The Coffee Counter charges $9.00 per pound for Kenyan French Roast coffee and $8.00 per pound for Sumatran coffee. How much of each type should be used to make a 20-lb blend that sells for $8.40 per pound?
Here are the 2 equations (or system of equations) I created:
K = lbs of Kenyan French Roast coffee
S = lbs of Sumatran coffee
k + s = 20
9k + 8s = 8.40
I then multiplied the top equation by -8 so I could do the elimination method to solve.
That got made k+s=20 into -8k + -8s = -160.
Of course, when I added those two equations together, I got k = -151.6, which couldn't possibly be right.

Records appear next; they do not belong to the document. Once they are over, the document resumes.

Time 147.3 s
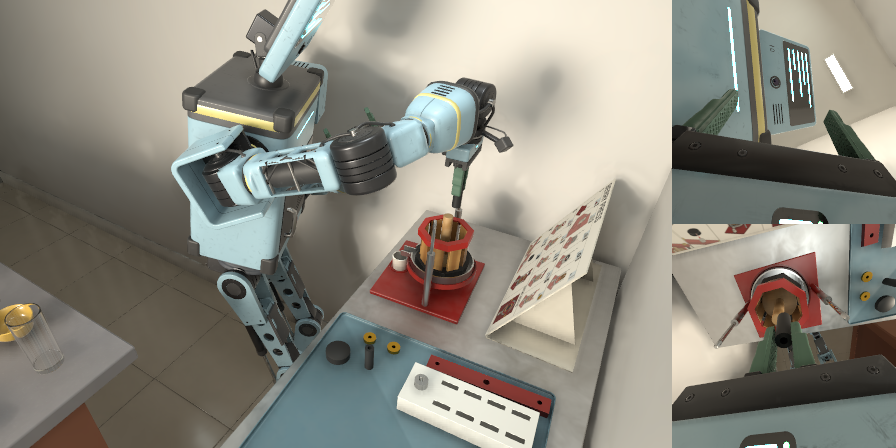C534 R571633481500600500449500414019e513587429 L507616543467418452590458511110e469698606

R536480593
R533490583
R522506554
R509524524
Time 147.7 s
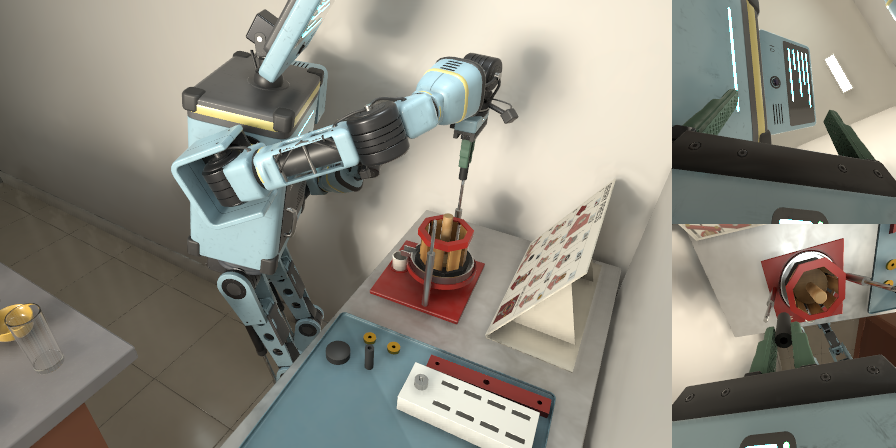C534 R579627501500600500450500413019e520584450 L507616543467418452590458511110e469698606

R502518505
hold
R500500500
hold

Are my two equations right, and can you see where I went wrong?
Thanks,
¢¾ Valeria ¢¾
your final cost for the 20 lb blend will be $168. K=$9 and S=$8. you have to find out how many pound of k plus how many pounds of s will equal 20 pounds and $168
You are making the same error as you did in your post at 5:26 pm
make your last equation 9k + 8s = 8.40(20)
(I got k=8, s = 12)
Your equations are correct, but there was a mistake in your calculation when you multiplied the first equation by -8.
The correct multiplication should be:
-8(k + s) = -8(20)
-8k - 8s = -160
So, your system of equations should be:
-8k - 8s = -160
9k + 8s = 8.40
Now, you can use the elimination method by adding the two equations together:
(-8k - 8s) + (9k + 8s) = -160 + 8.40
This simplifies to:
k = -151.6 + 8.40
k = -143.2
It seems there was an error when adding the equations together. Please double-check your calculations and try again.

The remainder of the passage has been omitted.